Thursday, September 25, 2008

"Never make predicitions, especially about the future" -- Casey Stengel

I somehow missed this the other day, but our friend Vegas Watch broke down the preseason predictions of various experts. The results are such that your average ink-stained wretch will likely have a stroke. Basically the computer won, followed by two guys -- Neyer and Law -- who are partial to computers. Here are the overall standings of prediction accuracy, using mean squared error, with the lower number being better. "O/U" means a perfectly-balanced guess of every team going 81-81*:

To sum up: the three sets of predictions that sprang from slide rules in mothers' basements were the only ones that did better than wild-ass guesses, while the professionals were basically shooting in the dark (with the non-sabermetrically-inclined ESPN professionals at the absolute bottom).

Remember this when everyone starts trotting out their playoff prediction columns Sunday evening.

*UPDATE: Keith Law and Vegas Watch hisself correct me in the comments. O/U is not an 81-81 guess. Rather, it's (duh) the Vegas over/under lines. As Keith notes "The 81-81 predictions' RMSE was around 10.6, although it's a little bit rigged in that case, since RMSE penalizes large errors."

Thanks guys.


Sara K said...

Neyer and Law apparently failed to meet the BWWAA's standards for MMOE (minimum margin of error).


mooseinohio said...

Curious which stat is used to predict the gagging that is going on in NY and Chicago.

bigcatasroma said...


Why don't you just MARRY Neyer and Law, why don't ya??????

It's amazing just how definitive something like this is, in the realm of stats v. scouts. I mean, with each passing day, it becomes clearer and clearer

Craig Calcaterra said...

bigcats: because all three of us are already married. Beyond that, I really can't think of a good reason. ;-)

Keith Law said...

Pretty sure O/U = Vegas over/under lines. The 81-81 predictions' RMSE was around 10.6, although it's a little bit rigged in that case, since RMSE penalizes large errors.

Craig Calcaterra said...

Thanks Keith. BTW, re: the comment a couple up from yours . . . uh, how are you and the wife these days?

Vegas Watch said...

Just came to say exactly what Keith said. So now I'm totally aimless. Um...go Rays?

Daniel said...

Stats are evil! Look, they can predict the future! This is obviously witchcraft.

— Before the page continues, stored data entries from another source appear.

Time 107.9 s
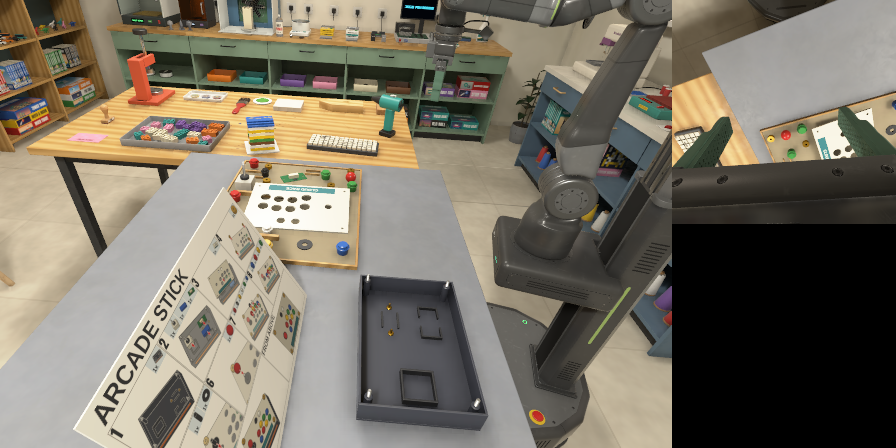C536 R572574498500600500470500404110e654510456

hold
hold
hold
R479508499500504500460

I will now begin a hungerstrike in protest of all use of stats until David Eckstein and Jason Bartlett are voted the league MVP's (yes Eckstein's 5 weeks with the D-Backs were THAT VALUABLE*).

*Valuable in this case meaning "full of grit and small, white man effort"

aleskel said...

this reminds me of what someone figured out about picking NFL games: if you always picked the team with the better record, and, in cases where teams had the same record, just picked the home team, you would be right 60% of the time. Most of the "experts" rarely cracked 50%

rob said...

So wait, if I had guessed 81-81 for every team, I would have done only slight worse than Law and Neyer?

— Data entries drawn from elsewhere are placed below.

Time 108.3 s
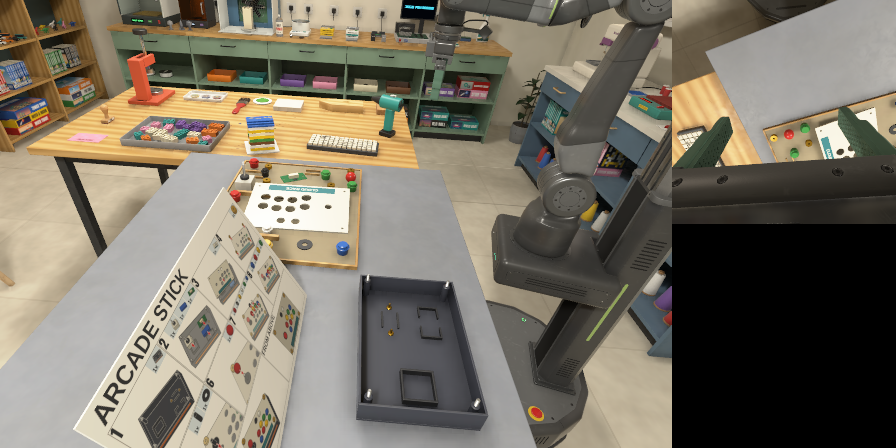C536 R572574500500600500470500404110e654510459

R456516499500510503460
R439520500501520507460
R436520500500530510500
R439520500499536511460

Sounds like faint praise for them, although it's pretty damning for the former GM and his ilk. You wonder why the Mets sucked so bad under Phillips.

mooseinohio said...


I'd be curious what the trend analysis date reveals and if the Neyer's and Law's beat the curve on a regular basis or does it even out over time. I suspect that it will be more of a standard bell curve with all methods (e.g. Sabermetics, best quesses, gut feelings, highest payrolls, previous years record) producing similar results. While I believe in much of what Sabermetrics preaches it is best when used with more qualitative factors as both methods when used together enhance one another.

For example, end of the year numbers on Manny will not reveal the slacking period that predicated his being traded by the Red Sox and I doubt there is a statistical model to account for Manny being Manny. Also, what type of variable accounts for Ozzie calling out his pitcher before a big game and the pressure that may add to a pitcher to perform (or underperform as was Javy's case). Remember it was Bill James that highly recommended the 'closer by committee' concept that made great sense on paper butcould not account for items such as ability to handle the pressure (M. Rivera v. J. Mesa) or how valuable it is to have a defined role (i.e. 8th inning specialist).